Fundamentally, there are two possible avenues to give an answer to that question: the formal one and the informal one. One can devise a framework in which the meaning of a marked-up document is represented by a set of formal statements, for example in first-order logic. Or, one can seek a framework in which the meaning of a marked-up document is represented by a set of sentences in an informal language, for example a natural language.

If automatic inferencing (through an inference engine) is aimed at, then a formal approach probably has a leading edge. However, if some other use of the “meaning” of the document is envisioned, which for example involves showing that meaning to humans, then the situation may be reversed.

Formal Tag-Set Descriptions (see for example [6], [7] and [8]) are an example of the approaches along the formal avenue. Intertextual semantics [1] [2] [4] is an approach along the informal avenue. In intertextual semantics (IS), the meaning of a marked-up document is entirely and exclusively represented in natural language.

The intertextual semantics (IS) approach is based on the hypothesis (of which traces can be found in, among other places, the works of Wirzbicka [9], Smedslund [5], and even Wittgenstein [10]) that humans ultimately “make sense” of artefacts through the use of natural language (NL), and that in designing artefacts, one should be preoccupied by how, and how easily and with how much ambiguity (or unambiguity), humans can derive NL from those artefacts. No matter how useful intermediate formal representations of meaning (including marked-up documents) may be for conciseness, machine processing, etc., they must ultimately be translatable (not necessarily translated) to NL, and are ever only as “meaningful” as such NL expressions of them are.

In the realm of structured (i.e., marked-up) documents, IS suggests that the creators of tag-sets (modelers) should be preoccupied by how markup can be translated to NL. Even if “end users” never see any marked-up document, some other humans, for example, processing software developers, or archivists, will have to deal with them directly or indirectly, unless the documents are totally pointless. One might say it is even more important to be preoccupied by that translation as the number of intermediate representations increases, because there are then more opportunities for misinterpretations.
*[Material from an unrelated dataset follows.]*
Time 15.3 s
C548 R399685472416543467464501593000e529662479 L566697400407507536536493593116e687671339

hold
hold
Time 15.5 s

IS proposes a mechanism by which NL passages (or whole documents) are generated from marked-up documents, according to an IS specification for the tag-set. So far, only very weak NL generation mechanisms have been explored, and it is extremely important that those mechanisms be weak, because too powerful mechanisms would “hide under the carpet” inherent interpretation complications which IS, in contrast, seeks to uncover. In the current state of the IS framework, an IS specification takes the form of a table giving, for each element type two NL segments: a “text-before” segment and a “text-after” segment, generically called “peritexts.”

Attributes require special attention, but a way of handling them in keeping with the spirit of IS is presented in [2]. They are handled through the possibility of including in the peritexts “guarded segments,” segments guarded by an attribute name, that are only included if the corresponding attribute is specified on the element, and that can refer to the attribute value. “Local” elements (in the sense of W3C schemas) are supported, so that different peritexts can be assigned depending on the ancestors of the element.
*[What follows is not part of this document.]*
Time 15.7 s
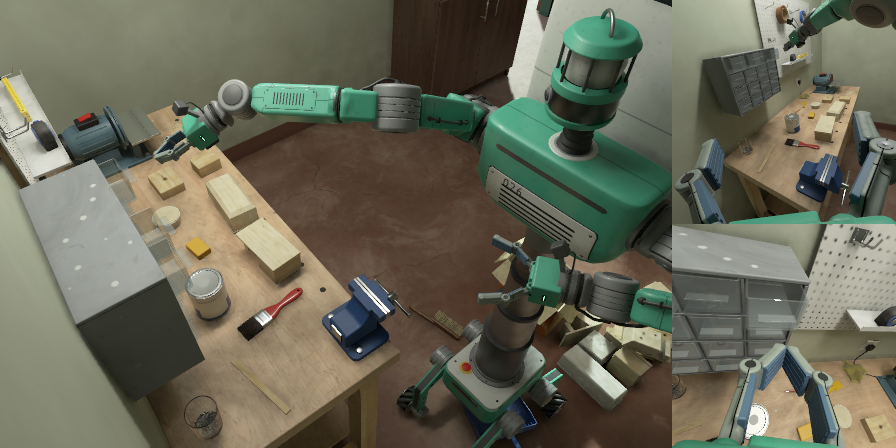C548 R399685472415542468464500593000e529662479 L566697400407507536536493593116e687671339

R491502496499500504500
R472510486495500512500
The IS generation process is akin to styling the document with the peritexts, concatenating peritexts and element contents as the document tree is traversed depth-first. The IS, or IS-meaning, of the document is the resulting character string. It is important to stress that, in spite of the similarity between styling and the generation of the IS of a document, the preoccupations of IS are absolutely not at the presentational level, but really at the semantic level.

In this article, we present a complete implementation, in XSLT 1.0, of the intertextual semantics generation mechanism. The transformation is model-independent in that it reads the peritexts from an XML document encoding the IS specification for a given model. It implements attribute handling as defined in [2]; hyperlinks in peritexts or as attribute or element content, as described in [1]; and local element definitions, also as described in [1]. In addition, it performs indentation of the output (in the same line as [3], but more elaborate), for increased readability, and handles exceptions, elements for which no peritext exists in the IS specification and unexpected attributes.

General approach

As mentioned earlier, the implementation is model-independent: the same XSLT stylesheet is used to process any document. In principle, the association between elements and peritexts is determined by the model (DTD or schema) to which the document conforms. Knowing the model,the generic stylesheet can read an IS specification (ISS) file, giving the peritexts for all elements, and compute the IS of the instance.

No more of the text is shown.